En dehors d'un établissement, d'une entreprise, d'un groupe, il peut s'agir des mandats électifs de titulaire ou désignatifs suivants, sous réserve qu'ils soient portés à la connaissance de l'employeur par l'intéressé(e) par écrit, notamment des mandats de :
– représentant syndical à la commission paritaire permanente de négociation et d'interprétation de la branche (CPPNI), en formation plénière ou au sein de ses groupes de travail techniques paritaires ainsi qu'à la commission nationale paritaire de l'emploi (CNPE), ou au sein de comités paritaires de pilotage (COPIL), ainsi qu'à la commission de conciliation ;
– représentant syndical au sein des instances paritaires de l'opérateur de compétences de la branche ;
– représentant syndical aux commissions, conseils ou comités administratifs ou paritaires traitant des sujets d'emploi, de formation et de handicap et des conditions de travail ;
– défenseur syndical (art.

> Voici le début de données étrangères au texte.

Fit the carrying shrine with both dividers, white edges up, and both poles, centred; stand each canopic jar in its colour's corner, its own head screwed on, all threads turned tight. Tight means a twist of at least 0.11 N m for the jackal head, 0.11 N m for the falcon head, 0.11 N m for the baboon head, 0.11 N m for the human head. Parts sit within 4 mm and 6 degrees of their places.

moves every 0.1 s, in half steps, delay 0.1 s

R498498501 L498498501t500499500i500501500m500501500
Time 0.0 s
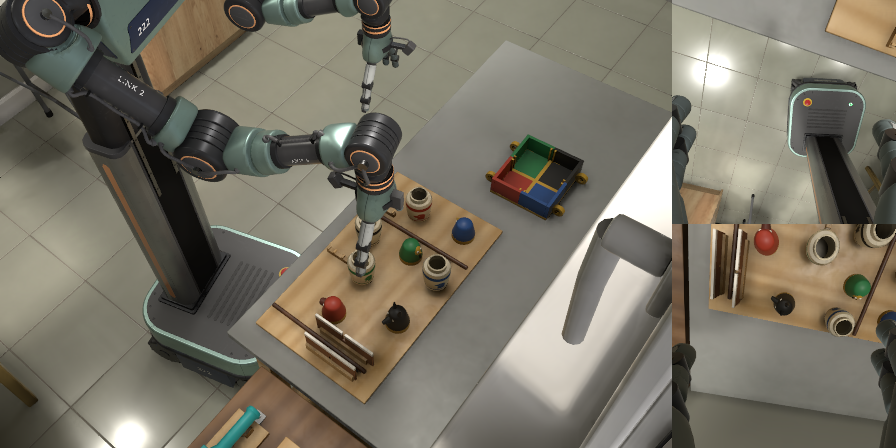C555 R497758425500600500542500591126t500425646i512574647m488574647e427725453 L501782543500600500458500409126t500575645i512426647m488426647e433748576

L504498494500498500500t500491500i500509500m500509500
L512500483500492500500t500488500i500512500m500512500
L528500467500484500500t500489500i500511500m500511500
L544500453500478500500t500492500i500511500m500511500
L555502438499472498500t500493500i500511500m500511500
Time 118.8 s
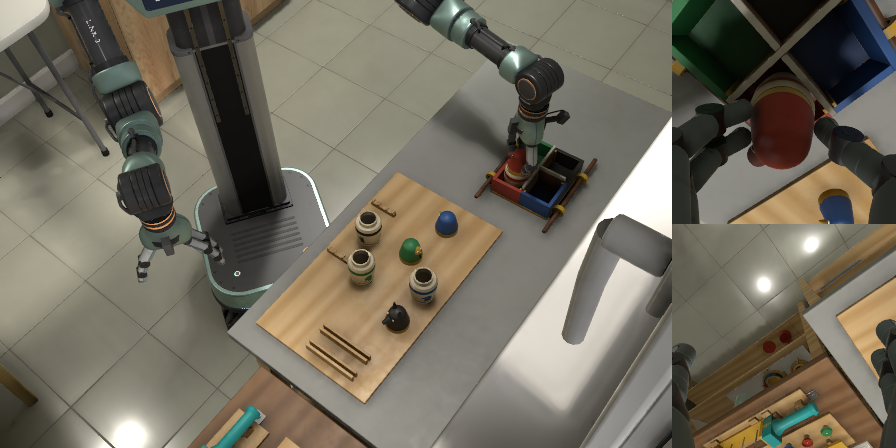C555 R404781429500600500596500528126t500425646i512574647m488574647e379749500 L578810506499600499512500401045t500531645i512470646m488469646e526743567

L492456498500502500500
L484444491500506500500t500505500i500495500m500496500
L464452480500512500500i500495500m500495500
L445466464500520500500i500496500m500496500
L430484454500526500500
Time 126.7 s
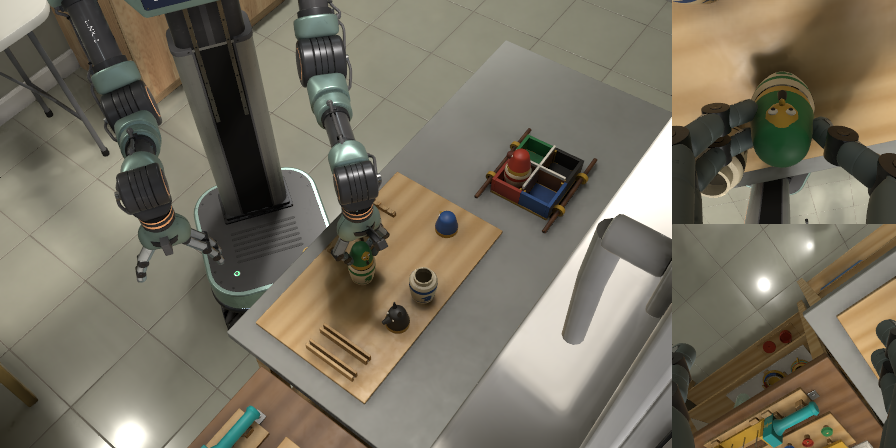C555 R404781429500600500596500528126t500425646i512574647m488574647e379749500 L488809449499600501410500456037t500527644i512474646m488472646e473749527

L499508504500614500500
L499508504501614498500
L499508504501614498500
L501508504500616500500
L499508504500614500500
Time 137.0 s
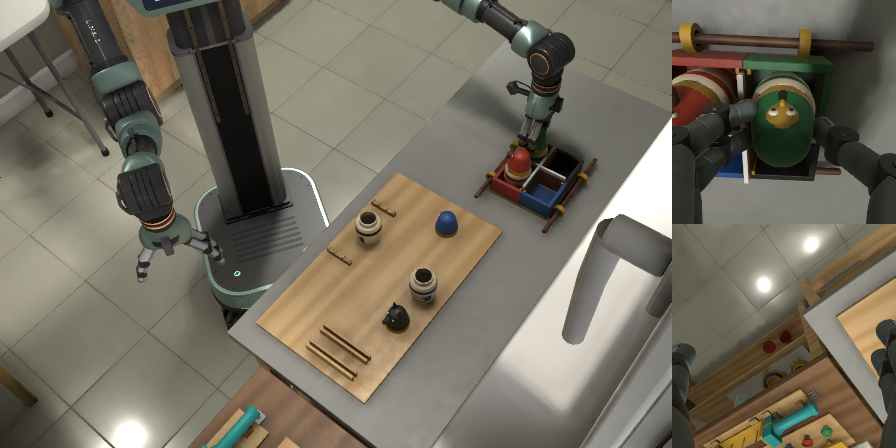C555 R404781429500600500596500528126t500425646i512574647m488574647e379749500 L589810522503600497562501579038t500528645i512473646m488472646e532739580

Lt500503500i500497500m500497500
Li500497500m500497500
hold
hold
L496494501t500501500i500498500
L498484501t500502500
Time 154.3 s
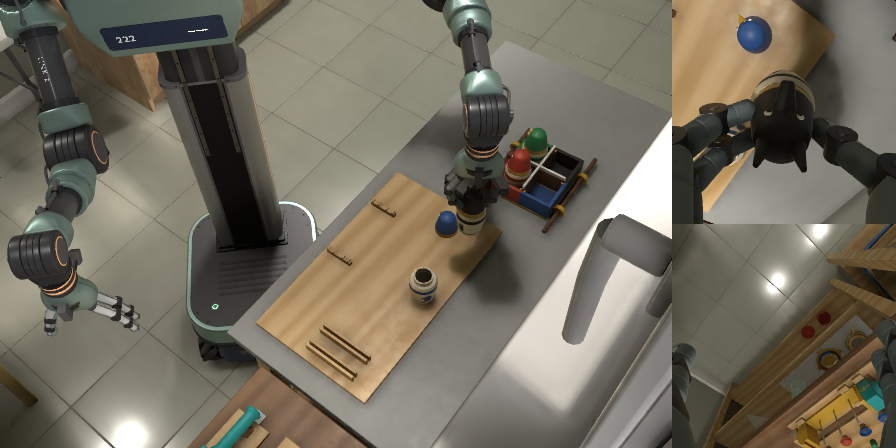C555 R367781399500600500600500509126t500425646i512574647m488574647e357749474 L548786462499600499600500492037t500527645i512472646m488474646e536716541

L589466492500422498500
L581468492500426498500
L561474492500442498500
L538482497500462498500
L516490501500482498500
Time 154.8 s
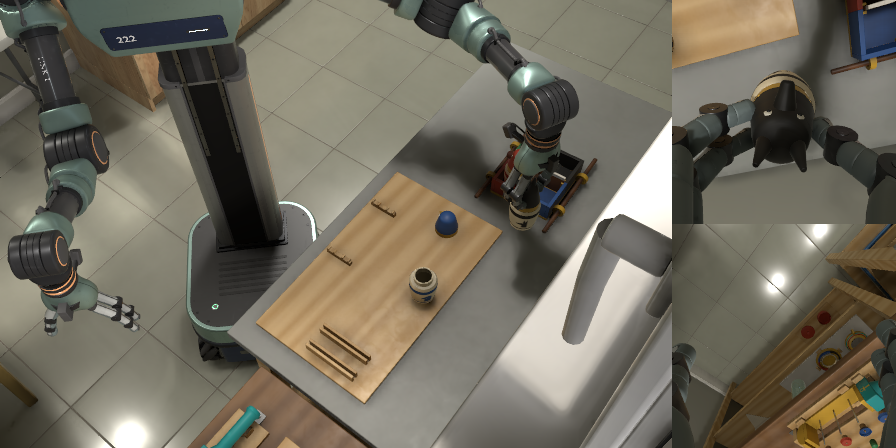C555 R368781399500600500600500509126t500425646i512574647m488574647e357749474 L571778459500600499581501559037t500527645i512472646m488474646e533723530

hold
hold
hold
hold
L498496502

L. 1453-4 du code du travail) ;
– membre de la commission paritaire interprofessionnelle au niveau régional ;
– conseiller du salarié inscrit sur une liste dressée par l'autorité administrative et chargé d'assister les salariés convoqués par leur employeur en vue d'un licenciement ;
– conseiller prud'homal ;
– membre du conseil ou administrateur d'une caisse de sécurité sociale (art. L. 231-11 du code de la sécurité sociale) ;
– membre du conseil d'administration d'une mutuelle, union ou fédération (art. L. 114-24 du code de la mutualité) ;
– administrateur salarié dans un ou des organismes paritaires nationaux interprofessionnels de gestion dans lesquels les partenaires sociaux ont une capacité de gestion autonome (art. L. 114-24 du code de la mutualité) ;
– membre de la commission environnement du CESE ;
– assesseur au pôle social du tribunal ;
– …
2. Le temps consacré à l'exercice des mandats
Les parties conviennent que le temps consacré à l'exercice du ou des mandat(s) électif(s) ou désignatif(s) par rapport à la durée du travail fixée dans le contrat du travail du salarié, est estimé en moyenne, sur une période de référence de 12 mois consécutifs à partir de la prise du mandat (électif ou désignatif), selon les éléments cumulatifs suivants :
– les crédits d'heures de délégation légaux ou conventionnels liés aux mandats de base exercés, à l'exception des heures de délégation supplémentaires relevant du principe de répartition en application des dispositions de l'article L. 2315-9 du code du travail, ou d'usages ou de dispositions issues d'un accord d'entreprise ou de groupe ;
– le temps passé en réunions à l'initiative de l'employeur ;
– le temps passé pour l'exercice de mandats électifs et/ou désignatifs extérieurs à l'entreprise, sous réserve que ceux-ci aient été portés à la connaissance de l'employeur par écrit.
Cette estimation procède d'un état des lieux partagé entre le salarié concerné et un membre de la direction des ressources humaines et/ou un responsable de l'entreprise en fonction du temps consacré à l'exercice du ou des mandat(s) :
– pour le salarié disposant d'un nombre d'heures de délégation afférent à ses mandats inférieur ou égal sur l'année à 30 % de la durée de travail fixée dans son contrat de travail ou, à défaut, de la durée du travail applicable dans l'établissement, l'entretien est réalisé avec un responsable de l'entreprise ;
– pour le salarié disposant d'un nombre d'heures de délégation afférent à ses mandats qui dépasse, sur l'année, 30 % de la durée de travail fixée dans son contrat de travail ou, à défaut, de la durée du travail applicable dans l'établissement, ou consacrant au cours de l'année plus de 50 % de son temps de travail à l'exercice de son ou ses mandat(s), l'entretien est réalisé avec un responsable de l'entreprise et un membre de la direction des ressources humaines, ou à défaut avec un responsable de l'entreprise.
L'estimation est réalisée à la prise de mandat, et mise à jour en cours de mandat par les deux parties. Cette estimation constitue un élément de référence pour l'adaptation de la charge de travail, des objectifs professionnels et des modalités d'évaluation du salarié mandaté, tout au long de la durée de son mandat.